2. Much of the technology is new

Even just a few years ago, mature technology for implementing zero trust did not exist. While single sign-on vendors existed, the ability to manage corporate resources and access to those resources on a granular level had not advanced enough to scale to large deployments.

The US Department of Defense and other federal agencies have pursued zero-trust principles for more than a decade, with a variety of programs aimed at limiting access to data to only authorized parties, according to a draft zero-trust architecture specification from the US National Institute of Standards and Technology (NIST).

When these programs were started, "they were limited by the technical capabilities of information systems," NIST said in the draft. Security policies were largely static and, to get the largest effect for the effort, were enforced at large "choke points" that an enterprise could control.
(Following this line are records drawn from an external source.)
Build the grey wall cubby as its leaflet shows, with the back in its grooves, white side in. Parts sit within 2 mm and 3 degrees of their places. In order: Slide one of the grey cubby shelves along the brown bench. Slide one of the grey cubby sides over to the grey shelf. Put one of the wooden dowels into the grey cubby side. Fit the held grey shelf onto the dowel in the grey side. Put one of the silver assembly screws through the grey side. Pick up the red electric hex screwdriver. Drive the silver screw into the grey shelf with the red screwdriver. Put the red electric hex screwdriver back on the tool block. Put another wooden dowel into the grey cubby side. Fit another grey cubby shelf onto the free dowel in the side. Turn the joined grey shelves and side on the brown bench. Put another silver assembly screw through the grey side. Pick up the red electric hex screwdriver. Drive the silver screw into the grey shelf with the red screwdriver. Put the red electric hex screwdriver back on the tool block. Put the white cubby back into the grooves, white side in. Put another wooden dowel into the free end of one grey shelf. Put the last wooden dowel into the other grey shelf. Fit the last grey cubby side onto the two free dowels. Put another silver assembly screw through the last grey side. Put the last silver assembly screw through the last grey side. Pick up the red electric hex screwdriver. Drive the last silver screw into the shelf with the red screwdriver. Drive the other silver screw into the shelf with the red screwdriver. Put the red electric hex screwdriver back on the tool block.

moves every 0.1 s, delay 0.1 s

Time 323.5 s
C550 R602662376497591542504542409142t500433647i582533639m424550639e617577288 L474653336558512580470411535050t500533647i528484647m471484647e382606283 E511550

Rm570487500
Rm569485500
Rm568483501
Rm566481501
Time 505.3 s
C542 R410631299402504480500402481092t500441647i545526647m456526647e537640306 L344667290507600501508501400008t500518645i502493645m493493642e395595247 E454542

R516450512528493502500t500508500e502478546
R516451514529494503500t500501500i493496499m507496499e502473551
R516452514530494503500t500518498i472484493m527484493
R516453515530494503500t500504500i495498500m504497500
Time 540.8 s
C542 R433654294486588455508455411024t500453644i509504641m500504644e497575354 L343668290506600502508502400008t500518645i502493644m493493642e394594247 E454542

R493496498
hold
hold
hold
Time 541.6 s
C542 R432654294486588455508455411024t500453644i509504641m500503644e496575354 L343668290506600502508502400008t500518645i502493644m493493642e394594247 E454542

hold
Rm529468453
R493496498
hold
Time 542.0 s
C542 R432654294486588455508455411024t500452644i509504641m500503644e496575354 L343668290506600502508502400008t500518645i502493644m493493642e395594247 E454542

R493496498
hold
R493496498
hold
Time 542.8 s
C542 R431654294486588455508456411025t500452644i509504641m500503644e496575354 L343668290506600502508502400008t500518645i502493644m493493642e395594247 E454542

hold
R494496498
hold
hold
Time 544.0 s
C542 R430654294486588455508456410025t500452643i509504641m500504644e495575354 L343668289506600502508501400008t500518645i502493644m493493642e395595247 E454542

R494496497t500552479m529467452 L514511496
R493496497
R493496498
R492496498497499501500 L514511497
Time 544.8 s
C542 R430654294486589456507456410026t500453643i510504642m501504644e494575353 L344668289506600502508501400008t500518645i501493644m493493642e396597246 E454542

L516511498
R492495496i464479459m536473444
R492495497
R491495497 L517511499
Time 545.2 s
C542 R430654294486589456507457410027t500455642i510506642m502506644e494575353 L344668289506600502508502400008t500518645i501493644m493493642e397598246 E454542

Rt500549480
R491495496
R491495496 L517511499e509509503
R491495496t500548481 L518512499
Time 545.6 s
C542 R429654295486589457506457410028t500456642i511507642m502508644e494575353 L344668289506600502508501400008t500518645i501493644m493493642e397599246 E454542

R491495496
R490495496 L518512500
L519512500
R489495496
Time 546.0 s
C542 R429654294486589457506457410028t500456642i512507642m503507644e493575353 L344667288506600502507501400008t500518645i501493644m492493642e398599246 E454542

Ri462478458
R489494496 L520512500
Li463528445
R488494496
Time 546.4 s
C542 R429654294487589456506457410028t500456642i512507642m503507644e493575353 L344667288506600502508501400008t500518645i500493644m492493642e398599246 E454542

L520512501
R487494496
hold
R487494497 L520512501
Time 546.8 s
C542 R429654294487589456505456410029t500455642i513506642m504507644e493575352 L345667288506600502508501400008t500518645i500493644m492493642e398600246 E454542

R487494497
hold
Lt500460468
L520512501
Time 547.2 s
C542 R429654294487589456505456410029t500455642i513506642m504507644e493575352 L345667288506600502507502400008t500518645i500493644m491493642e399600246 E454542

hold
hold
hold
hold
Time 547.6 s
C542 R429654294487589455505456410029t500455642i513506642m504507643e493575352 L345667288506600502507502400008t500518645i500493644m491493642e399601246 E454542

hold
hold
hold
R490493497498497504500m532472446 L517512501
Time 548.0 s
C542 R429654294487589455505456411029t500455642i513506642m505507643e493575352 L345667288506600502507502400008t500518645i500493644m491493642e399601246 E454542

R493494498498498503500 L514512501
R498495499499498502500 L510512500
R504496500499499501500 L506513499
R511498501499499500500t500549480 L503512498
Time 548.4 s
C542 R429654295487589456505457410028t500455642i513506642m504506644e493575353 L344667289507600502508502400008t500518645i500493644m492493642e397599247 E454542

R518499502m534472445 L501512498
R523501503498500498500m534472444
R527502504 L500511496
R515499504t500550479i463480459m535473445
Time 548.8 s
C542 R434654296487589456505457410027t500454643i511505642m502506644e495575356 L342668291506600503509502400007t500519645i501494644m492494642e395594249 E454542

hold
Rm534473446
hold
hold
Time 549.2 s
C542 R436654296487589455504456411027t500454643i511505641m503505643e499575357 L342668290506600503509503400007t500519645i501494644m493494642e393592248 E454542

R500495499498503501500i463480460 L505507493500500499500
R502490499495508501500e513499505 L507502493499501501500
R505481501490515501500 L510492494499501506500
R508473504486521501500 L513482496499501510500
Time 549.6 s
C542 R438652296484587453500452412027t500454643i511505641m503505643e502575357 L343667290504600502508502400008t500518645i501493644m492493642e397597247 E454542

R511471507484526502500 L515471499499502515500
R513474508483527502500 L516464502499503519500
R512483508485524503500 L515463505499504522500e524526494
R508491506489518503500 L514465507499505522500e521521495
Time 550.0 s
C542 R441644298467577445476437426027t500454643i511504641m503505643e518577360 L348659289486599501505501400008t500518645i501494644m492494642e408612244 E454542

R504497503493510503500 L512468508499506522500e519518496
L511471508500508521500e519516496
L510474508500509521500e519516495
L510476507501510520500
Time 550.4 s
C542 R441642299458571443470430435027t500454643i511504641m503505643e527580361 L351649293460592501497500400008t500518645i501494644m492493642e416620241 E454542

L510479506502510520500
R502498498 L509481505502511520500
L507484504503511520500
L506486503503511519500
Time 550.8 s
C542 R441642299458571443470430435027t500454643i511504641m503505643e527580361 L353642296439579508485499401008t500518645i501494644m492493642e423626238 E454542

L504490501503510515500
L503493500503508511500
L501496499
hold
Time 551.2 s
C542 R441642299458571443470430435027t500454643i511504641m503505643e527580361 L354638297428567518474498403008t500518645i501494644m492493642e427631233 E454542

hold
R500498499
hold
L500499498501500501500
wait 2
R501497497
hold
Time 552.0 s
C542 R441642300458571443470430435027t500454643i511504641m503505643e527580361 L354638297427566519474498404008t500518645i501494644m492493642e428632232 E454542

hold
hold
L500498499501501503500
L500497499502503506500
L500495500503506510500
As technology matures, it is becoming possible to continually analyze and evaluate access requests, dynamically and granularly, "to mitigate data exposure due to compromised accounts, attackers monitoring a network, and other threats," the NIST document said.

3. Don't expect a single service or product to solve the problem

Zero trust requires a large number of components to work together in an auditable and verifiable way. The seven basic tenets, according to the NIST specification, include:

  1. Designating all data sources and computing services as resources
  2. Encrypting all communication end-to-end, no matter the location
  3. Authorizing access to resources on a per-session basis
  4. Allowing security and access policies to dynamically change based on context, state of the client, and current perceived risk 
  5. Monitoring all assets to be in the most secure state possible
  6. Enforcing the temporary and dynamic nature of authentication and authorization
  7. Maintaining visibility into the security of the entire network and business's resources

The interaction among all these requirements means that a single product or service is not going to be able to deliver a zero-trust architecture to a company, said Micro Focus's MacDonald. 

"If a single company is saying that they will get you to zero trust, that's nonsense."
—Robert MacDonald

4. Identity and access management are crucial starting points

The root cause of many breaches is the use of stolen credentials; it's the second-most common threat action, according to Verizon's 2020 Data Breach Investigations Report. The most common threat action is phishing, which often also leads to credential compromise.

Almost every company that has suffered a breach has had antivirus software, a firewall, and maybe even an intrusion-prevention system in place, said Forrester's Cunningham. 

"Where they fell down was with privilege and access control. If your identity or access store is compromised, that is when a breach can go on for days."
—Chase Cunningham

The lesson is that managing identity and access is possibly the most important part of security, especially in a world of distributed employees, he said. 

5. Verify identity and authorization continuously

Managing the initial authentication is not enough. Companies also need to re-authenticate users every time they access a different resource. With technologies including adaptive authentication, such checks do not have to be intrusive, but should be based on context, said Micro Focus' MacDonald.

"If you only rely on the point of access, there is no check afterward. You want to constantly verify that the user assigned that identity is doing what you think they should be doing. If we just let them in and let them go, then we lose visibility into what actions they are taking on the network."
—Robert MacDonald

As companies adjust to "the new reality," security remains a tough balance. However, pursuing a zero-trust architecture can give companies flexibility in work arrangements, the security of continuous monitoring, and the ability to adapt to whatever the future holds.